Convert Annotation Track Coordinates

Convert Annotation Track Coordinates converts annotation coordinates, either from hg19 coordinates to hg38 coordinates, or vice versa. This remapping of coordinates, also referred to as 'liftover', makes use of the NCBI Remapping Service (https://www.ncbi.nlm.nih.gov/genome/tools/remap). Network access is therefore necessary to use this tool. Note that the tool has the limitation that it only works for tracks with less that 30,000 annotations. If you have tracks with 30,000 annotations or more you need to create subtracks, run the tool on the subtracks and merge the resulting tracks. This tools uses assembly GCF_000001405.26 for hg38 and assembly GCF_000001405.13 for hg19.

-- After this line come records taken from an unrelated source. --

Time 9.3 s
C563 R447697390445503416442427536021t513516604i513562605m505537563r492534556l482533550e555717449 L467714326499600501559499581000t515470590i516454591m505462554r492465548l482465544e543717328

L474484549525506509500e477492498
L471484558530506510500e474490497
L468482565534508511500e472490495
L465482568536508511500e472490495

To run Convert Annotation Coordinates Track, go to:

        Toolbox | Biomedical Genomics Analysis (Image biomedical_folder_closed_16_n_p) | Biomedical Utility Tools (Image utilities_closed_16_n_p) | Convert Annotation Track Coordinates (Image convert_coordinates_remap_16_h_p)

The tool takes annotation tracks, typically primer tracks or target region tracks, as input (see figure 6.17).

Image convert_annotation_coordinates_input
Figure 6.17: Selection of a primer annotation track with hg19 coordinates for coversion to hg38 coordinates.

In the next step, a target reference must be selected (see figure 6.18). If the annotation track used as input was based on an hg19 reference, select an hg38 reference genome. If the annotation track used as input was based on an hg38 reference, select an hg19 reference genome. If not already available, a copy of the relevant target reference can be downloaded using the Reference Data Manager.

Image convert_annotation_coordinates_step2
Figure 6.18: This dialog allows selection of the reference sequence you would like to lift over to. Under settings you can choose to use the second pass alignments option.

Under settings you can choose to use the Use second pass alignments option that allows alignment to duplicated sequences. For more information about second pass alignment, please see https://www.ncbi.nlm.nih.gov/genome/tools/remap/docs/whatis and https://www.ncbi.nlm.nih.gov/genome/tools/remap/docs/alignments.

This tool outputs an annotation track with coordinates based on the target reference and a report. If the remapping was done without selecting the Use second pass alignments option, the report will typically list the potentially skipped intervals, that is, the annotations that could not be mapped to coordinates of the selected target reference.

If remapping was done with the Use second pass alignment option selected, the report lists Skipped intervals, Annotations with multiple intervals that were split because not all intervals could be remapped and Duplicated intervals. The duplicated intervals table lists multiple outputs for the same input, which means that the report will have multiple entries for the same chromosome, name, and interval as shown in figure 6.19.

Image convert_annotation_coordinates_report
Figure 6.19: The Convert Annotation Track Coordinates report also lists duplicated annotations.

If multiple outputs were generated for some of the annotations, it possible to manipulate the resulting Annotation Track. This can be done by opening the output file with the extension (Converted) in table view and then choosing the subset of the output annotations track that is of relevance by selecting the relevant rows and clicking on the button labeled Create Track from Selection.

Input annotations with intervals defining a region between positions (similar to insertions) are converted to one base intervals covering the position after the input interval. This one base interval is then converted to new track coordinates. And then made back into an interval defining the region between the converted position and the one before it.